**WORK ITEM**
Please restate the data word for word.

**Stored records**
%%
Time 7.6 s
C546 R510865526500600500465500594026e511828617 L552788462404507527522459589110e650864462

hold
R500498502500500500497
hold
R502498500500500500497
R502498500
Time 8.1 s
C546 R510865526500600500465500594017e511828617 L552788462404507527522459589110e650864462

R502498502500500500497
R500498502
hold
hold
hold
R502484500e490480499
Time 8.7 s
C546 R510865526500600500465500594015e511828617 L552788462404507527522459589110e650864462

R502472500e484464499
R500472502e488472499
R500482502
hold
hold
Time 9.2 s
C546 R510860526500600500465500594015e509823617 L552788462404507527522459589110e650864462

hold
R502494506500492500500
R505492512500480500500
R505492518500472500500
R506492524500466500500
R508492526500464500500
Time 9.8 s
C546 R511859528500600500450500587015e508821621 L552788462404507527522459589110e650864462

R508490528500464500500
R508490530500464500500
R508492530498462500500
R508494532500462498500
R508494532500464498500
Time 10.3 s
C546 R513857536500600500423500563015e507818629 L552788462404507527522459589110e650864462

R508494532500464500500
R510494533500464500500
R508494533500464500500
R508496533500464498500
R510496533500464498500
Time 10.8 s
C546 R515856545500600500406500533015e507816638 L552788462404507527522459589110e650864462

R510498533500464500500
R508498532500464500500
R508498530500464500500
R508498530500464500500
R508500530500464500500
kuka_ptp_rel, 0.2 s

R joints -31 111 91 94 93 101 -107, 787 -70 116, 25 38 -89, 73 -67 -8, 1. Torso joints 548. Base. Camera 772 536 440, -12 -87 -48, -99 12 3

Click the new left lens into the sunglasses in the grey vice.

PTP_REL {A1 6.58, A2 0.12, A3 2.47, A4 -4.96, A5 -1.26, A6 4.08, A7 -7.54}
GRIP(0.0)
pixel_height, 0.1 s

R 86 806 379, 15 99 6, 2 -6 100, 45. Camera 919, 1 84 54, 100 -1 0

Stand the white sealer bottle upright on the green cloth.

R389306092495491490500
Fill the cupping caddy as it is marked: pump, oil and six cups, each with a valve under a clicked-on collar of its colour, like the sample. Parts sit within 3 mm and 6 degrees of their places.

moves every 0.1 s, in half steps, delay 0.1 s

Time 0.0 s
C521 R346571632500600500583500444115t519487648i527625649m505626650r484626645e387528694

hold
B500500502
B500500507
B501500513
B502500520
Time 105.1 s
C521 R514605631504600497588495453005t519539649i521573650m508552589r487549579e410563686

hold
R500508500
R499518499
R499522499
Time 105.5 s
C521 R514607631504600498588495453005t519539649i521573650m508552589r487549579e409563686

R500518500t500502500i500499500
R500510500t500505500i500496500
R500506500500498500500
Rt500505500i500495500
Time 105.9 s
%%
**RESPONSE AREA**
Time 7.6 s
C546 R510865526500600500465500594026e511828617 L552788462404507527522459589110e650864462

hold
R500498502500500500497
hold
R502498500500500500497
R502498500
Time 8.1 s
C546 R510865526500600500465500594017e511828617 L552788462404507527522459589110e650864462

R502498502500500500497
R500498502
hold
hold
hold
R502484500e490480499
Time 8.7 s
C546 R510865526500600500465500594015e511828617 L552788462404507527522459589110e650864462

R502472500e484464499
R500472502e488472499
R500482502
hold
hold
Time 9.2 s
C546 R510860526500600500465500594015e509823617 L552788462404507527522459589110e650864462

hold
R502494506500492500500
R505492512500480500500
R505492518500472500500
R506492524500466500500
R508492526500464500500
Time 9.8 s
C546 R511859528500600500450500587015e508821621 L552788462404507527522459589110e650864462

R508490528500464500500
R508490530500464500500
R508492530498462500500
R508494532500462498500
R508494532500464498500
Time 10.3 s
C546 R513857536500600500423500563015e507818629 L552788462404507527522459589110e650864462

R508494532500464500500
R510494533500464500500
R508494533500464500500
R508496533500464498500
R510496533500464498500
Time 10.8 s
C546 R515856545500600500406500533015e507816638 L552788462404507527522459589110e650864462

R510498533500464500500
R508498532500464500500
R508498530500464500500
R508498530500464500500
R508500530500464500500
kuka_ptp_rel, 0.2 s

R joints -31 111 91 94 93 101 -107, 787 -70 116, 25 38 -89, 73 -67 -8, 1. Torso joints 548. Base. Camera 772 536 440, -12 -87 -48, -99 12 3

Click the new left lens into the sunglasses in the grey vice.

PTP_REL {A1 6.58, A2 0.12, A3 2.47, A4 -4.96, A5 -1.26, A6 4.08, A7 -7.54}
GRIP(0.0)
pixel_height, 0.1 s

R 86 806 379, 15 99 6, 2 -6 100, 45. Camera 919, 1 84 54, 100 -1 0

Stand the white sealer bottle upright on the green cloth.

R389306092495491490500
Fill the cupping caddy as it is marked: pump, oil and six cups, each with a valve under a clicked-on collar of its colour, like the sample. Parts sit within 3 mm and 6 degrees of their places.

moves every 0.1 s, in half steps, delay 0.1 s

Time 0.0 s
C521 R346571632500600500583500444115t519487648i527625649m505626650r484626645e387528694

hold
B500500502
B500500507
B501500513
B502500520
Time 105.1 s
C521 R514605631504600497588495453005t519539649i521573650m508552589r487549579e410563686

hold
R500508500
R499518499
R499522499
Time 105.5 s
C521 R514607631504600498588495453005t519539649i521573650m508552589r487549579e409563686

R500518500t500502500i500499500
R500510500t500505500i500496500
R500506500500498500500
Rt500505500i500495500
Time 105.9 s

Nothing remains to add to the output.